Modeling the time-course of the antipyretic effects and prostaglandin inhibition in relation the analgesic effects of naproxen: a compound selection strategy
Sandra Visser(1), Elke Krekels(1), Kristina Ängeby Möller(2), Marie Angesjö(1), Ingemo Sjögren(1) and Odd-Geir Berge(2)
(1)DMPK and (2)Disease Biology, Local Discovery, AstraZeneca R&D Södertälje, SE-151 85 Södertälje, Sweden
Objectives: This study aimed to characterize the pharmacokinetic-pharmacodynamic (PKPD) relationship between plasma concentrations, inhibition of TXB2 and PGE2 synthesis, and the antipyretic and analgesic effects of naproxen in rats in order to investigate whether analgesic measurements could be replaced by endpoints that are more sensitive for compound selection.

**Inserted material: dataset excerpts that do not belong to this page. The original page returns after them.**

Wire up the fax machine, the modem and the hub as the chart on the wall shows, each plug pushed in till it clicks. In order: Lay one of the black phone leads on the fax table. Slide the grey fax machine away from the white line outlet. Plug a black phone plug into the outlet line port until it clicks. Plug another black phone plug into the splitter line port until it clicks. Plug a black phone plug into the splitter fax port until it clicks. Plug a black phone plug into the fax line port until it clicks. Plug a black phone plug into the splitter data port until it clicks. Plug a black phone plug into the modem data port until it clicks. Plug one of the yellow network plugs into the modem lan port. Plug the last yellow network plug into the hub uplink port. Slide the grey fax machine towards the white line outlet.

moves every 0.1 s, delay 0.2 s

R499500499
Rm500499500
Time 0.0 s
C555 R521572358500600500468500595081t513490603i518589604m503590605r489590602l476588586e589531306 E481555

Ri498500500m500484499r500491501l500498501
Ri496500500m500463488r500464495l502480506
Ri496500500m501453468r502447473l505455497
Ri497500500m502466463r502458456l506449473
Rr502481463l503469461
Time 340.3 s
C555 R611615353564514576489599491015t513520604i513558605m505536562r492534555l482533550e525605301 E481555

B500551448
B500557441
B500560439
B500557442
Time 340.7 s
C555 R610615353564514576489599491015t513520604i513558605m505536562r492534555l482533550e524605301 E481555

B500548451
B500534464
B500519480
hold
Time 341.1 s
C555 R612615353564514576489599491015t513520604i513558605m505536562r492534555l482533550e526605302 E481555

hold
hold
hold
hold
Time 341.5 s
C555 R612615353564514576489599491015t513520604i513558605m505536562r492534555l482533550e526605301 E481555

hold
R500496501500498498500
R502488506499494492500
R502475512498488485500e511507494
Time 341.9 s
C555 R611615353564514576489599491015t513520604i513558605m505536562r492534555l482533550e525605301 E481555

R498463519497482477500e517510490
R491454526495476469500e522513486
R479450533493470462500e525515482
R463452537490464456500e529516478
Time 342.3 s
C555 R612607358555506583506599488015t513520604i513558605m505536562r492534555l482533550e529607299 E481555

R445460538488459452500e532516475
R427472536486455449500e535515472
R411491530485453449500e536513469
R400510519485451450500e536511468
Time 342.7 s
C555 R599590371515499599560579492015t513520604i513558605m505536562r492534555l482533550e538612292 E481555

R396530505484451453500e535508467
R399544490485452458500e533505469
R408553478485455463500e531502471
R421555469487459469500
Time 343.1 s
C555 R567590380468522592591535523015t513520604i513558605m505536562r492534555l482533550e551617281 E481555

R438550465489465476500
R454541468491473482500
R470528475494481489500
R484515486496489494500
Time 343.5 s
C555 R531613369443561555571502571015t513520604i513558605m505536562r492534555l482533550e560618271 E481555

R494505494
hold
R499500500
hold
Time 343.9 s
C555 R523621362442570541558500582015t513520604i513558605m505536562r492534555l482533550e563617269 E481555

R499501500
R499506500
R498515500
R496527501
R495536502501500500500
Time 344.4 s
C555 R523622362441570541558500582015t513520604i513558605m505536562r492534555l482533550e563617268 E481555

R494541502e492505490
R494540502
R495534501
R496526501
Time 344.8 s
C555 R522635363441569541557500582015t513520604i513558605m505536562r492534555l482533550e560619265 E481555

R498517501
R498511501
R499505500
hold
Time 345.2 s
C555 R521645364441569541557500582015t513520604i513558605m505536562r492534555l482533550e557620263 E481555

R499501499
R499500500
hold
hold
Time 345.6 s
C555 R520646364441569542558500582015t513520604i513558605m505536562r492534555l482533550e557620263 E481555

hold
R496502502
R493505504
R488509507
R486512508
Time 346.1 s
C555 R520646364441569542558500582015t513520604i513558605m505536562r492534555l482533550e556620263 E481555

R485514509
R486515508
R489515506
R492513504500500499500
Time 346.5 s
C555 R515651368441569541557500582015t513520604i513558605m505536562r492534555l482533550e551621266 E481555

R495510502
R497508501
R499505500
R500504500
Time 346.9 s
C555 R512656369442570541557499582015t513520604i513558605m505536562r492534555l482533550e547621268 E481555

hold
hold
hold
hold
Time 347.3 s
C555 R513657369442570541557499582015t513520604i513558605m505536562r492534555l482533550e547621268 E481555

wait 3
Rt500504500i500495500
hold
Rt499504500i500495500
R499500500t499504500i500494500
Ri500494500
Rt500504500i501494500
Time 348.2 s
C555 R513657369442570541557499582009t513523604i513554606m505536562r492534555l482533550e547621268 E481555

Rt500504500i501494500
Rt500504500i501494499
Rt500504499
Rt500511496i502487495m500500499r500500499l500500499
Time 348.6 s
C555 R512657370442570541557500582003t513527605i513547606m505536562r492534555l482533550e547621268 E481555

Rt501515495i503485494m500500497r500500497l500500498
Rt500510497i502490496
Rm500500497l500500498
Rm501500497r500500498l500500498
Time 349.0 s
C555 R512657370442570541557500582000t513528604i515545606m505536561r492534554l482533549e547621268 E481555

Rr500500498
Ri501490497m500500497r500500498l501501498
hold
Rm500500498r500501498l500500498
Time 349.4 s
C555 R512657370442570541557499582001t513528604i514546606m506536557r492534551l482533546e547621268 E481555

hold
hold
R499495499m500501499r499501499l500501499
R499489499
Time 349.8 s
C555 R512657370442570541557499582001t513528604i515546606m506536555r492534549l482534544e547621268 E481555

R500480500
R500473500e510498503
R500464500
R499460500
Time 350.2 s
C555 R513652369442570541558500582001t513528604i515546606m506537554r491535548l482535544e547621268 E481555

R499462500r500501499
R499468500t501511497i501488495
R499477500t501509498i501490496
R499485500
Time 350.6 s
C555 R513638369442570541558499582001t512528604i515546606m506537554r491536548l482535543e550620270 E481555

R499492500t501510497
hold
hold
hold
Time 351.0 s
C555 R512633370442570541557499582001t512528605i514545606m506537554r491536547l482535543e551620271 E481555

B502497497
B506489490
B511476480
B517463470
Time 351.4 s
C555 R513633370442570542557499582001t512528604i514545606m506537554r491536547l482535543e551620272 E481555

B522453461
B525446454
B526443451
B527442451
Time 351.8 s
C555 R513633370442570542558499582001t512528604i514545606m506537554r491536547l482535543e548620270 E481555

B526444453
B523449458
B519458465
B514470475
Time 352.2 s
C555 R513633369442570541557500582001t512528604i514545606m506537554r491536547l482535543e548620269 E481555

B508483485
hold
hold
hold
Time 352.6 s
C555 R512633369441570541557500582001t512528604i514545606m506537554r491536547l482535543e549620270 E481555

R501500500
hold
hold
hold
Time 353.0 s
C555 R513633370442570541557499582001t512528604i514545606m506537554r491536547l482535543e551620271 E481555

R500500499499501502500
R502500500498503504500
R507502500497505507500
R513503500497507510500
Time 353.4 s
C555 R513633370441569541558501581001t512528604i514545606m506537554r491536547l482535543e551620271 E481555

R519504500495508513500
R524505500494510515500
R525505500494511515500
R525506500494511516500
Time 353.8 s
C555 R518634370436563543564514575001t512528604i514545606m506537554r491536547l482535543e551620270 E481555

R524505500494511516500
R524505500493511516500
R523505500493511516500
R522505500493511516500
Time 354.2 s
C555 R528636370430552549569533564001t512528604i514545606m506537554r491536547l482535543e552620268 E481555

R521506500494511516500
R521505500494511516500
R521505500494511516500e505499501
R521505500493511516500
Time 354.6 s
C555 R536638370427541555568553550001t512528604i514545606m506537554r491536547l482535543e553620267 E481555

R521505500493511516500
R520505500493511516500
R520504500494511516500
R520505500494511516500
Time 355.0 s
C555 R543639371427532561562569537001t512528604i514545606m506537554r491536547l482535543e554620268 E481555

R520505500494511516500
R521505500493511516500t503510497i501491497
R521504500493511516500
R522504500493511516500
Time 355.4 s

Methods: Analgesic effects: naproxen (0, 7.5 and 30 µmol/kg p.o.) was given 1h after an intra-articular injection of carrageenan. Weight bearing was assessed at 5 time points per rat using the PawPrint method and plasma concentrations were measured at 25h.
Antipyretic effects: fever was induced by a 2 g/kg s.c. injection of brewer's yeast 4h before naproxen (0, 7.5, 30 and 90 µmol/kg p.o.). Body temperature was measured continuously using telemetry up to 25h after dosing and plasma concentrations were measured at 25h.
Prostaglandin synthesis: TXB2 and PGE2 synthesis over time was measured ex vivo in separate animals using ELISA. Satellite animals were used to obtain the complete PK profile. The naproxen concentrations were analyzed using LC-ESI-MS/MS. Nonmem V was used for all PKPD modelling procedures.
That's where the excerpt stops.